English, Homeschool, Writing
Comments 2

The Sneaky Way to Teach Writing

Use this tip to sneak #writing into your #homeschool! via lagarfias.com

Are you looking for ways to make teaching writing easier? I know I am. I run a “writing club” for my two boys and niece, and traditional writing makes all three of them cry. True story.

So, I’ve resorted to finding other ways to teach writing. Since I teach the writing club, I spend a lot of time mulling over this concept. I brainstorm and look for ways to make the writing process less painful. I surprised myself with the tip I will share today. It’s SO sneaky that I didn’t realize I was teaching writing!

What’s my sneaky secret? Audio books.

I know. I know. I should have realized it. After all, one of the reasons for doing a read aloud time is to strengthen a child’s language skills. When my seven year-old son started mimicking Donald J. Sobol’s (Encycolpedia Brown) similes while narrating his imaginary play, the light bulb turned on in my head. They were learning writing from listening!

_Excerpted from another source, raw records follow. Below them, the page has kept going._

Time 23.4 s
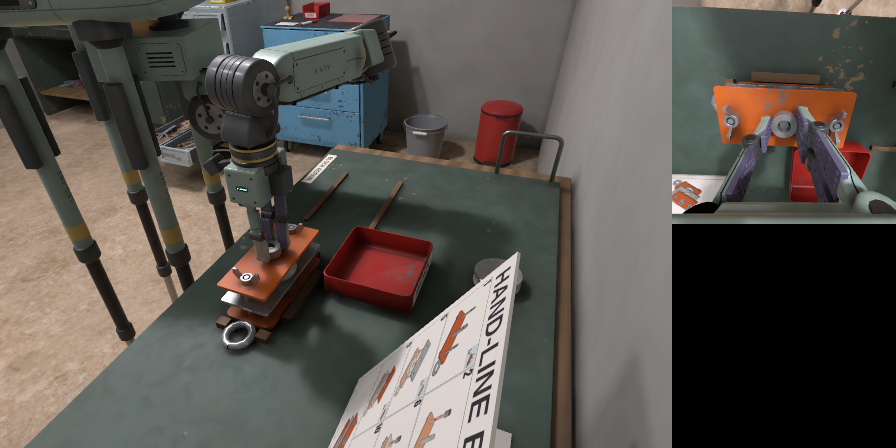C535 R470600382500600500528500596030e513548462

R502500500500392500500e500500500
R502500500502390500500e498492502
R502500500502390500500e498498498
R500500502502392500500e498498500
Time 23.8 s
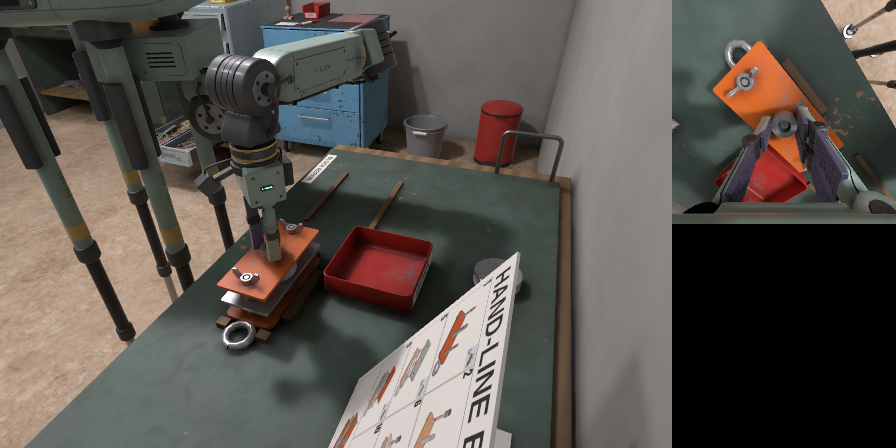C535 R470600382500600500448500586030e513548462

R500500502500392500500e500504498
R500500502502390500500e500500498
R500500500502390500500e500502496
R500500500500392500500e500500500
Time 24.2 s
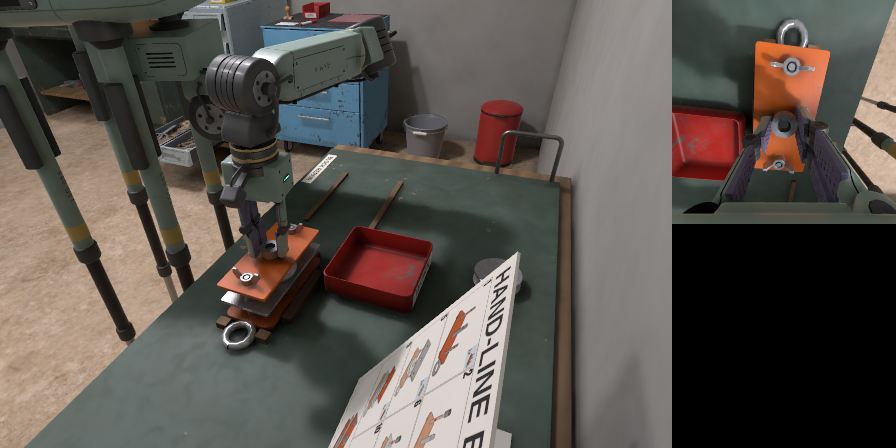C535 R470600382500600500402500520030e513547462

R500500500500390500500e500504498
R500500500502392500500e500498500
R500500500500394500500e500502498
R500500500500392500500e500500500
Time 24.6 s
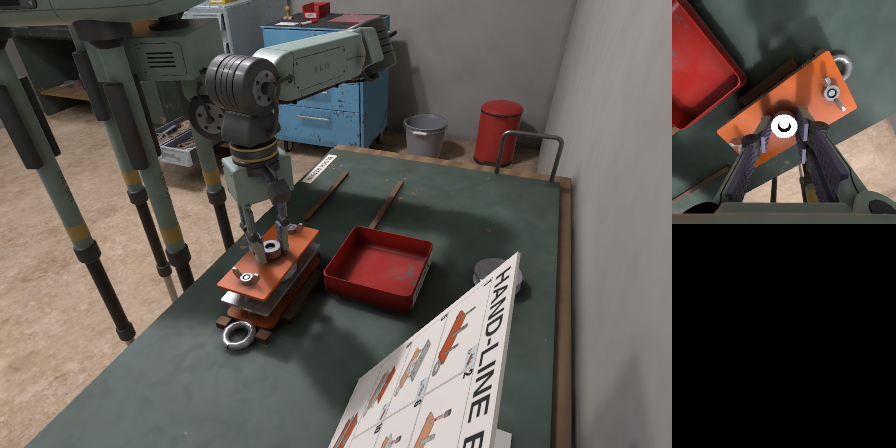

Listening to an audio book is as close to teaching writing by osmosis as you can get.

Obviously listening to an audio book isn’t a traditional writing class. However, this is as close to teaching by osmosis as you can get. You may notice your child talking with more imagery or longer sentences. That will eventually affect his writing. Later when discussing various aspects of writing in class, you can use examples from the books you’ve heard together.

What writing skills do your kids learn from audio books?

  • Sentence style –The variety of sentences your student hears will enhance his conversational and writing skills.
  • Imagery — This is one of my favorite benefits. Even if your child uses the exact same words in her play or writing, she is modeling quality writing. After hearing an abundance of good similes, metaphors, and other types of imagery, it will be easier to teach the subject.
  • Characterization — If you really want to get into characterization, find a series as an audio book. Then you can follow the characters and see how the author carries their behavior through to each book. Nate the Great is an easy example of this.
  • Foreshadowing — When you’re listening together, you can point out hints to what may be coming.
  • Full circle — Do things come “back around” and end up at the same place as the beginning, perhaps on a better level?
  • Word play — Your child may notice things like onomatopoeia and alliteration more when he can hear it and is not worried about actually reading the words. He can also notice the rhythm of combining words and appreciate words authors create.

If you’d like some ideas for free audio books, here’s a Facebook post from All About Learning Press that discusses resources.

Want more ideas for alternative methods to teach writing?

I have a new series starting tomorrow, “Teaching Writing Without Writing”. Head over to my blog and subscribe so you don’t miss out!

Do you have any other benefits of audio books? I’d love to hear!

2 Comments

  1. Thank you SO much for sharing this, Lea Ann! We have discovered over the last year and a half that Sam is dyslexic and trying to teach him Language/Literature/Writing has, at times, seemed an impossible prospect for someone who LOVES all three (as you know!). I had considered audiobooks before, but now, I am convinced! Thank you for sharing Jenny’s blog about this.